In your 2013 TED Talk, you said, “I had to do something.” And then you started Kakenya’s Dream. Do you know why you felt so strongly about this and so driven to take action?
I felt so compelled to help other Maasai girls because I knew exactly what trauma they would experience if I didn’t take action, and I had found a solution that truly worked. In my community FGM is believed to be a rite of passage that prepares girls for womanhood and marriage. Once they are married, they are forced to end their education, a move that all but ensures they will be trapped into a life of poverty that can continue on for generations.

This has been the way of life for women and girls in my community for centuries, but Kakenya’s Dream has changed this course by putting girls in school at the critical point in their lives when they are most at risk of FGM and early marriage. We provide for the full needs of every girl to remove that financial burden from the family which often pushes them to consider early marriage for their daughters. In addition to educating them, we also work to instill confidence and a sense of self-worth, encouraging them to dream and then providing the skills they need to pursue those dreams.

Through this approach, we have created a generation of prepared, empowered young women who are going on to support themselves and their families in ways that their bride prices from child marriages never could.

And not only are we directly protecting the girls in our programs from the violations of FGM and early marriage, we’re also breaking cycles of poverty that will benefit their future families for generations to come. 

I knew this solution would work because I had lived it. Education and empowerment had changed my entire life trajectory, so I knew firsthand the power it had to do the very same for other girls.
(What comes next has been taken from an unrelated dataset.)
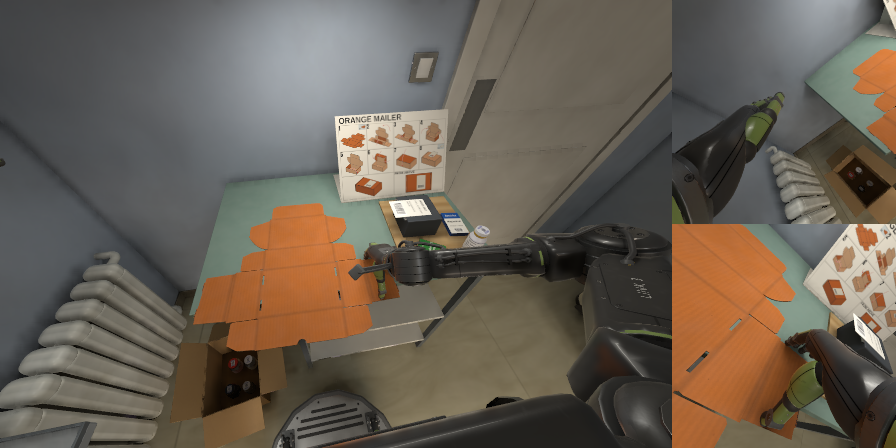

As we put more girls on this path, slowly but surely we are changing the narrative about the value of girls and women and securing their place as leaders in Kenyan society.
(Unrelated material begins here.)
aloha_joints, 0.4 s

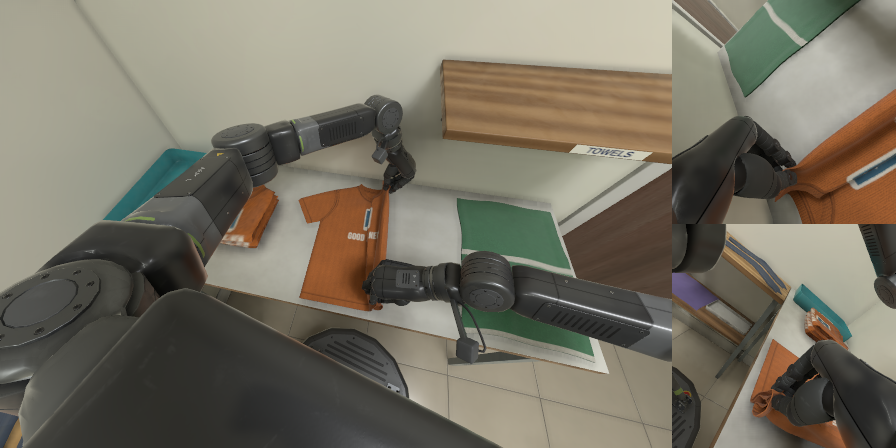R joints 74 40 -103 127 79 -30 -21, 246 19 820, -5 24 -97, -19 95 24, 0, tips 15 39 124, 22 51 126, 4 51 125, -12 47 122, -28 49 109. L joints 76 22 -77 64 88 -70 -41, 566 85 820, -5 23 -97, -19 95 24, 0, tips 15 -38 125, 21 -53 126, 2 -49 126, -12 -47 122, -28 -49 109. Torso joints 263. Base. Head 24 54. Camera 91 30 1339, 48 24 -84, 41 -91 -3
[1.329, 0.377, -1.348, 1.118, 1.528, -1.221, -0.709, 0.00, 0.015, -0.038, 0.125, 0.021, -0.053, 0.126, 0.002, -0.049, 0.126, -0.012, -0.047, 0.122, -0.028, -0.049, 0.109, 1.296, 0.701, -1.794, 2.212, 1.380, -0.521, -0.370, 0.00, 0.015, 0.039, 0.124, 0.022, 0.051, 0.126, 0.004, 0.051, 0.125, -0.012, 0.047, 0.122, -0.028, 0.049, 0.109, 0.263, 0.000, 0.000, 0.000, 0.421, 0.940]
What is the most important piece of advice you’d give to someone who has a dream to start, or is just launching, a non-profit organisation?
If your dream or mission is to create lasting social change, you must be willing to create or invest in long-term solutions. Change happens slowly and incrementally, so patience and a sustainable, future-oriented plan are crucial. Instant gratification is often the enemy of this kind of change because the reality is that short-term, temporary projects rarely create lasting and meaningful results. Think long term, be patient, you will fail, you will get back up, you will be frustrated by many, but keep going. The reward will come at some point in your journey. 
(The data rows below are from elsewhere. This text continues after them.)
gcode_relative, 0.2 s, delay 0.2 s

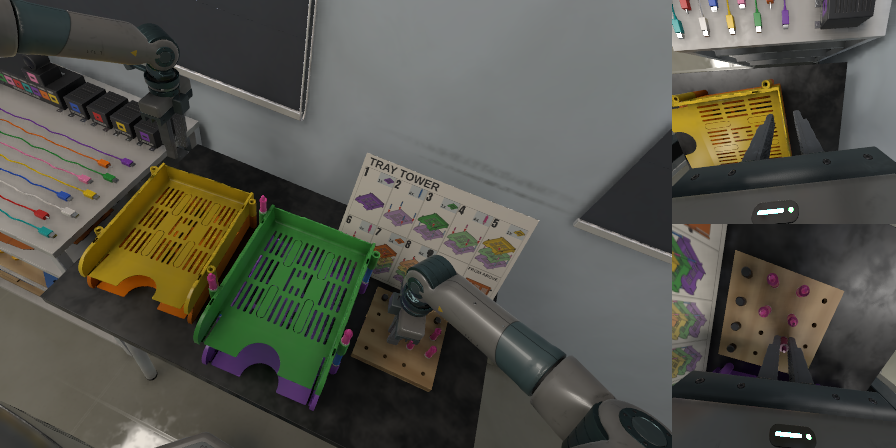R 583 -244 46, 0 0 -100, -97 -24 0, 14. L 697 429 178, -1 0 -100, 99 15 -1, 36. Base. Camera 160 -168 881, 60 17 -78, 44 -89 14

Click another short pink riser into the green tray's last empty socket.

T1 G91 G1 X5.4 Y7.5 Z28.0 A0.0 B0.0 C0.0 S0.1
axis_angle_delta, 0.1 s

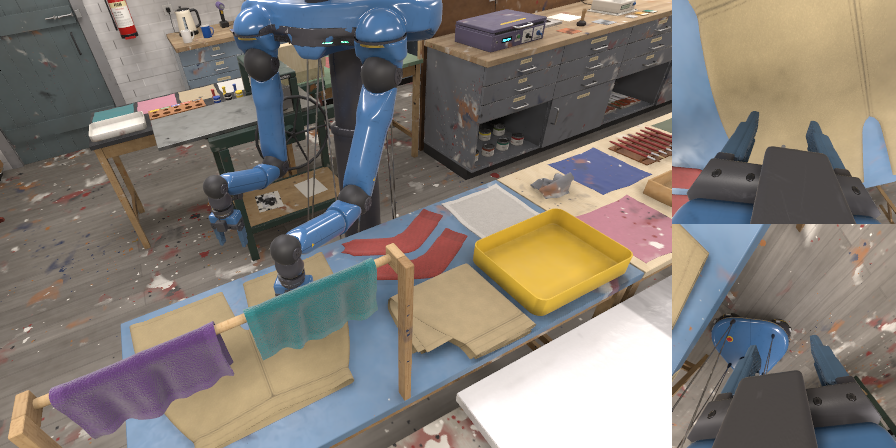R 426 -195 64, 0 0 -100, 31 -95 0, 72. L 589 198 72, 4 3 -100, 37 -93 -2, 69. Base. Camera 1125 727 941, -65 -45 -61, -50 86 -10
How have other women supported you to bring Kakenya’s Dream to life?
Women in the U.S. believed in my dream to educate and empower girls and helped me establish Kakenya’s Dream by giving financial support, opening up their homes, and introducing our work to their friends who kindly gave toward my vision too. 

Women in Kenya, especially those in the communities we work in who were not educated themselves, believed in my dream and brought their daughters to our school. They helped me pick the school uniform colors, they shared their stories with our girls and encouraged them to keep dreaming and to become something one day. They ensured their daughters did not go through FGM and early marriage. They saw them as a generation of women who are empowered to change the social norms that hurt women and girls in our community. They stood with me then and still stand with me today as we continue to work toward achieving my dream! 

What do you admire the most about Maasai women?
What I admire most about Maasai women is their strength. Women are the backbone of Maasai society. We build the very homes that our families live in, farm the land, raise the children, prepare the food we eat, start the fires we cook and warm ourselves with, and collect the water we drink. Despite being seen for centuries as nothing more than commodities to be traded for our bride prices, we persevere. We are resilient and strong in the face of impossible odds and obstacles, and I deeply admire it.